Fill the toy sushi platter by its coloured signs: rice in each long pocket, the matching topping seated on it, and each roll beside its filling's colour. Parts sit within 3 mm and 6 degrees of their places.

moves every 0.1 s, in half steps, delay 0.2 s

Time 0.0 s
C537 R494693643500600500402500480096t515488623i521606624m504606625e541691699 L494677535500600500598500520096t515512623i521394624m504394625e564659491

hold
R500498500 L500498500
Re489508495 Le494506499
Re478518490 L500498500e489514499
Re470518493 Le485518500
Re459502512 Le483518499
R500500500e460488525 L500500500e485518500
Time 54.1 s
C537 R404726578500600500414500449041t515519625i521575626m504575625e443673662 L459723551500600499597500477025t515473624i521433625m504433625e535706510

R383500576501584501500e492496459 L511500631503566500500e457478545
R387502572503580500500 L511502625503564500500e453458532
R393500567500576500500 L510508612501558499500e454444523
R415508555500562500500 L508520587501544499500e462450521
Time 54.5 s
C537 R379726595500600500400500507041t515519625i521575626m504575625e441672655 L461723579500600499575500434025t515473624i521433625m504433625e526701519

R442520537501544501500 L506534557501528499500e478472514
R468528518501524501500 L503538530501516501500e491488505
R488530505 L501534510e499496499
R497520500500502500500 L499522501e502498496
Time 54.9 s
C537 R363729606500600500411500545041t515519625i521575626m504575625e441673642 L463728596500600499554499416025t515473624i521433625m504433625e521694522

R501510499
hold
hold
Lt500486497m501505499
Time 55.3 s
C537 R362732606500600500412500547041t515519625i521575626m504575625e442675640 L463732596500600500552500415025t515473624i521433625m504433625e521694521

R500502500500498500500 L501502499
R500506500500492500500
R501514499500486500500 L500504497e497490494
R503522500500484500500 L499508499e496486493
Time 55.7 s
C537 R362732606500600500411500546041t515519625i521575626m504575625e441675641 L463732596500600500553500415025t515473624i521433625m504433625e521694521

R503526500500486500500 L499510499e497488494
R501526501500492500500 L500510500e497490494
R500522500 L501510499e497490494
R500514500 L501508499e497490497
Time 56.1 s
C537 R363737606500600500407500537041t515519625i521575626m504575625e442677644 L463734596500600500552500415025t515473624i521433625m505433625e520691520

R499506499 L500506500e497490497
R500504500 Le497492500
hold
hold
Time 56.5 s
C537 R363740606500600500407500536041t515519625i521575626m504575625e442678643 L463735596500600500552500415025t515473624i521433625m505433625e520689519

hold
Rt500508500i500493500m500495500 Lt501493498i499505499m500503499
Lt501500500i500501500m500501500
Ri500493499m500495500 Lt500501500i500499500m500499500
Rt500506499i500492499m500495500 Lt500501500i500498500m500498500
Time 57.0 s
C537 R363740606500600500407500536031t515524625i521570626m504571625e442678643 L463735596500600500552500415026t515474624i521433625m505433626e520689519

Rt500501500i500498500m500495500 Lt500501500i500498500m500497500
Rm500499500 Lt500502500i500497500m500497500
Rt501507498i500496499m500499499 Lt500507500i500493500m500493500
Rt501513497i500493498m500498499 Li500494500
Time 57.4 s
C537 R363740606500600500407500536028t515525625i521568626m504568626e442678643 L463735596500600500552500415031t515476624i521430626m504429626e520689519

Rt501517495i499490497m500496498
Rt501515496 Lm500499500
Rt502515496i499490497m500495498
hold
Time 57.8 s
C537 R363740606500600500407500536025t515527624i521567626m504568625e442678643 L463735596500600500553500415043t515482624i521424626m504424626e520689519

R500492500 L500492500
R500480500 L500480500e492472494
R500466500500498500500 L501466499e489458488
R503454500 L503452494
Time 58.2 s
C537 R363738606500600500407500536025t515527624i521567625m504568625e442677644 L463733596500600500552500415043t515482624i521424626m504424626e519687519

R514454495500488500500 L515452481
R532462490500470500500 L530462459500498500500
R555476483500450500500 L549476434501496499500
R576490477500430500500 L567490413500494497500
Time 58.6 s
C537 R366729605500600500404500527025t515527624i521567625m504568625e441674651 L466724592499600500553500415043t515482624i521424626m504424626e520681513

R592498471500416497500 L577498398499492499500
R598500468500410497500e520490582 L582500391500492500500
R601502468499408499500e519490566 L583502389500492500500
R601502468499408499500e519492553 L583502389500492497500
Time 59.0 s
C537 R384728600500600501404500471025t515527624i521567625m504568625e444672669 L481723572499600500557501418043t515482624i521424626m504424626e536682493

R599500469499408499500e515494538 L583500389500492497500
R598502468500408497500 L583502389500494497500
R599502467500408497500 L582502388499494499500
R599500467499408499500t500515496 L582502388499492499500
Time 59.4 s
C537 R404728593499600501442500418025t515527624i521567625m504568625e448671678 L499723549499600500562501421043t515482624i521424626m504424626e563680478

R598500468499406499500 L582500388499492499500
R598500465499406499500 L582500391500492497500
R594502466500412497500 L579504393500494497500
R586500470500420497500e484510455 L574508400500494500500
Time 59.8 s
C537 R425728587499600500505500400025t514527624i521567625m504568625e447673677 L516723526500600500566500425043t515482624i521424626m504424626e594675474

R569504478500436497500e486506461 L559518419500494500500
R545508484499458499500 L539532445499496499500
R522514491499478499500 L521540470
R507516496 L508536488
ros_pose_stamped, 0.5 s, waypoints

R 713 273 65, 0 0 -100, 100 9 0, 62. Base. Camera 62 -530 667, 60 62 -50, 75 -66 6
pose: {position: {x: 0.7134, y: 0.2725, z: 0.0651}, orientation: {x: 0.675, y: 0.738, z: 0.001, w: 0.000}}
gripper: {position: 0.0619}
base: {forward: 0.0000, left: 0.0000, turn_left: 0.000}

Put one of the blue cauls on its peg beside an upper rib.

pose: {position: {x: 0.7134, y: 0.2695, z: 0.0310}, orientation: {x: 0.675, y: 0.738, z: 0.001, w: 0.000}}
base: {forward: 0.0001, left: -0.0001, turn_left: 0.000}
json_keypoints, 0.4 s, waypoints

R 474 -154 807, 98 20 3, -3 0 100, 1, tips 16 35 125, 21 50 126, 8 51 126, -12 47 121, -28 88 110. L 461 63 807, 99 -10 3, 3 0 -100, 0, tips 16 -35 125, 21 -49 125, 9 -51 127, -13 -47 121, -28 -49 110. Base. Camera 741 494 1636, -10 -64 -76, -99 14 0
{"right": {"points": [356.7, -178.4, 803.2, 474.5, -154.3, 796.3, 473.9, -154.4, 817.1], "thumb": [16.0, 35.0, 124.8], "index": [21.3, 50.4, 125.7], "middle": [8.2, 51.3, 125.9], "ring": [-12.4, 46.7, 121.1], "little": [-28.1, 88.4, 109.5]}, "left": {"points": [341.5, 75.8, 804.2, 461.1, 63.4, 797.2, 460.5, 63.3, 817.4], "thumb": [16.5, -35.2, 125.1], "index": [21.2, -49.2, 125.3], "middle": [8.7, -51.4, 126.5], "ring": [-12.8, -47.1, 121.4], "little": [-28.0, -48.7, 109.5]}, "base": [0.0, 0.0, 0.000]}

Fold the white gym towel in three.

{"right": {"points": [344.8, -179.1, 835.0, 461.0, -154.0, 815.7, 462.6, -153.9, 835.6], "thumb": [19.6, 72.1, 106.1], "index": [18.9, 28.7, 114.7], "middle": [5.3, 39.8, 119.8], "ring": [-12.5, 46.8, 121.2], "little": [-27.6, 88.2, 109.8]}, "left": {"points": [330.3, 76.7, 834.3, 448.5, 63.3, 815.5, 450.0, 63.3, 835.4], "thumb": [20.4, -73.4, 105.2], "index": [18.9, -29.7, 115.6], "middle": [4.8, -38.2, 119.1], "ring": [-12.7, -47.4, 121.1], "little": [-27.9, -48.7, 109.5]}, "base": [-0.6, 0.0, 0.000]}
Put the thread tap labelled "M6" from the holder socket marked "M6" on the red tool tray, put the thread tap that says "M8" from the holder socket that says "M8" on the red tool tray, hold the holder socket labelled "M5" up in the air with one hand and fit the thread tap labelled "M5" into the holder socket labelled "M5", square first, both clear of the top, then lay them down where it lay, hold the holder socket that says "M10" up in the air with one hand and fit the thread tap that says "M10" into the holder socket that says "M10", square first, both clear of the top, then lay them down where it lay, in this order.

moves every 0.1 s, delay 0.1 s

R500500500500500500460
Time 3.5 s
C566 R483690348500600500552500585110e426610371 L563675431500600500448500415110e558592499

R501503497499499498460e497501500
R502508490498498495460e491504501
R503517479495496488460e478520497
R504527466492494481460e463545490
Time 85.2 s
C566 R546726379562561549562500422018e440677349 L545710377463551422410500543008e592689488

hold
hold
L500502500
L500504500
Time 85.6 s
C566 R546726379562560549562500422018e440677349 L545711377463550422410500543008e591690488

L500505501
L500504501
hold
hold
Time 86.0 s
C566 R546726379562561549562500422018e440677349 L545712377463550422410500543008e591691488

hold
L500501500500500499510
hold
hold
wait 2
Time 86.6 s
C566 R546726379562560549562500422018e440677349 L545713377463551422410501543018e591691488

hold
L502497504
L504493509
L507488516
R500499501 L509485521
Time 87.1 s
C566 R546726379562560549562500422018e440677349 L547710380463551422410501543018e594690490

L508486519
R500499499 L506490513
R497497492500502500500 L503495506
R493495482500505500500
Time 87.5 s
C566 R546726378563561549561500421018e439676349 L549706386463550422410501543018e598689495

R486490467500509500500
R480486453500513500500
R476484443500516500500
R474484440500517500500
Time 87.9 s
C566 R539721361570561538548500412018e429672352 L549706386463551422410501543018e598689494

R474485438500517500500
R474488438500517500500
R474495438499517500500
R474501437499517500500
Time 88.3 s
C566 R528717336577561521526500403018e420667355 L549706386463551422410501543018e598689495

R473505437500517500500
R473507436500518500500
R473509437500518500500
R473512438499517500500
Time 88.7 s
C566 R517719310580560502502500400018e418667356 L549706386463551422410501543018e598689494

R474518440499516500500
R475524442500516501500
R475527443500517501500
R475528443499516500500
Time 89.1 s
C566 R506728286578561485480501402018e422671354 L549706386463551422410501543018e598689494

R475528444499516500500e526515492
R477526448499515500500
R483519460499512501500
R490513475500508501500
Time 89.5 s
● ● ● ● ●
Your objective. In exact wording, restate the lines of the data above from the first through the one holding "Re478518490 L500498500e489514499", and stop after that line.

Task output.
Fill the toy sushi platter by its coloured signs: rice in each long pocket, the matching topping seated on it, and each roll beside its filling's colour. Parts sit within 3 mm and 6 degrees of their places.

moves every 0.1 s, in half steps, delay 0.2 s

Time 0.0 s
C537 R494693643500600500402500480096t515488623i521606624m504606625e541691699 L494677535500600500598500520096t515512623i521394624m504394625e564659491

hold
R500498500 L500498500
Re489508495 Le494506499
Re478518490 L500498500e489514499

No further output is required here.